This is a hardy plant from Southern Europe. The root in substance, or the extracted dried juice, is much used. Needs a deep, rich soil. It is propagated by cuttings of roots set out in deeply-trenched land, in rows three feet apart, and one foot in the row. Small vegetables may be grown among the plants the first year; afterward keep clear of weeds, and manure every autumn. At the end of the third year, after the leaves are dead, take up the roots and dry them thoroughly. This does well at the South. A few roots are sufficient for a family, and the demand will not be sufficient to require its culture very extensively as an article of commerce. The low price of labor in Southern Europe enables them to supply the demand cheaper than can be afforded in this country.

LIME.

This is a valuable application to the soil. For wheat it is very important, except on soil containing a large proportion of calcareous matter.

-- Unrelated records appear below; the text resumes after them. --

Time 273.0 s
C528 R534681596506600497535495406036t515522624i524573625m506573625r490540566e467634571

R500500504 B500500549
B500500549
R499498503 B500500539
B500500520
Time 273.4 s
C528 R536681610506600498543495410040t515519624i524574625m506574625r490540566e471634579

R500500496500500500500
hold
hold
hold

Usually air-slaked, and applied as a top-dressing, or plowed or harrowed in, its effects are important. On moist, sour land, producing wild grass, it corrects the acidity, introduces other grass, and prepares the soil for cultivation. On hard, stiff lands, it has a tendency to make them friable, and keep them in a mellow condition, thus saving more than its cost, in the labor of cultivation. Very valuable in a compost heap. So much may be applied as to burn the soil and prove injurious. It will not do as a substitute for everything else. See further on "Manures."

LIME.

A fruit resembling the lemon, growing in the same climate, but of smaller size. It is used for the same purposes as the lemon, but is not so valuable. Preserved green, it is highly esteemed. It is cultivated as the orange and lemon, needing the same protection in cold climates. To preserve all these from destruction by insects, wash them in a strong decoction of bitter or offensive herbs, or with whale-oil soap-suds; tobacco is very effectual. These remedies are useful on all fruit-trees.

LOCATION.

This is important to everything we cultivate. But, as everything can not have the best location, we should study it with reference to those things most affected by it, especially fruits. Fruits escape late frosts when growing near rills or small brooks. Orchards near the shores of bodies of water—as on Lake Erie about Cleveland, Ohio—bear luxuriantly when all fruit a few miles back is cut off by late frosts. On the summits of hills, fruits escape late frosts, when they are all cut off in the valleys below. On the Ohio river above Cincinnati, peaches are very liable to destruction by late frosts. We have seen them all frozen through in one night, and turned black the next day, in the month of May, after they had grown to the size of marrowfat-peas. One season, when there were no peaches in any other locality within a hundred miles, we knew an orchard, on a Kentucky hill, so high and steep, that it took miles of winding around the hill, to ascend it with a team. Those trees were perfectly loaded with peaches, that sold on the tree at four dollars per bushel, and in Cincinnati market at seven to eight dollars. In Ohio, Kentucky, and Virginia, there are such hills, that may be turned to more valuable account than any of the rest of their land, that are not now considered good for anything—even for sheep-pastures. The same is true in the hilly parts of all the states. Good fruit of some kind will grow on them all, every year.

LOCUST-TREES.

It will soon be a great object with American farmers to cultivate locust-trees, in all locations to which they are adapted. Even in this new world, we shall soon be dependent on cultivated timber for fence-posts, railroad-ties, and building purposes. Our native forests are rapidly disappearing, while demand for timber is as rapidly increasing. Probably no other tree is so profitable for cultivation in this country as the locust. It is of rapid growth, and hard and durable, and adapted to many uses. The second-growth locust is not so durable as the native forest-tree, as found in parts of Ohio; but, cut at a suitable age and at the right season of the year, it is as durable as white cedar, and much more valuable. The profits of the culture would be great. An acre of locust-trees fifteen or twenty years old would be worth fifteen hundred or two thousand dollars. The expense of growing it, aside from the use of the land, would be trifling. The grove would afford a good place for fowls, while the blossoms would be nearly equal to white clover for honey. The limbs would make excellent wood, and the ground would need no planting for a second growth. Fortunate will be the men on the prairies of the West, and along the railroads and rivers of the land, who shall early plant fields of locust. The profits of it will greatly exceed the increase in the value of the land.

MANURES.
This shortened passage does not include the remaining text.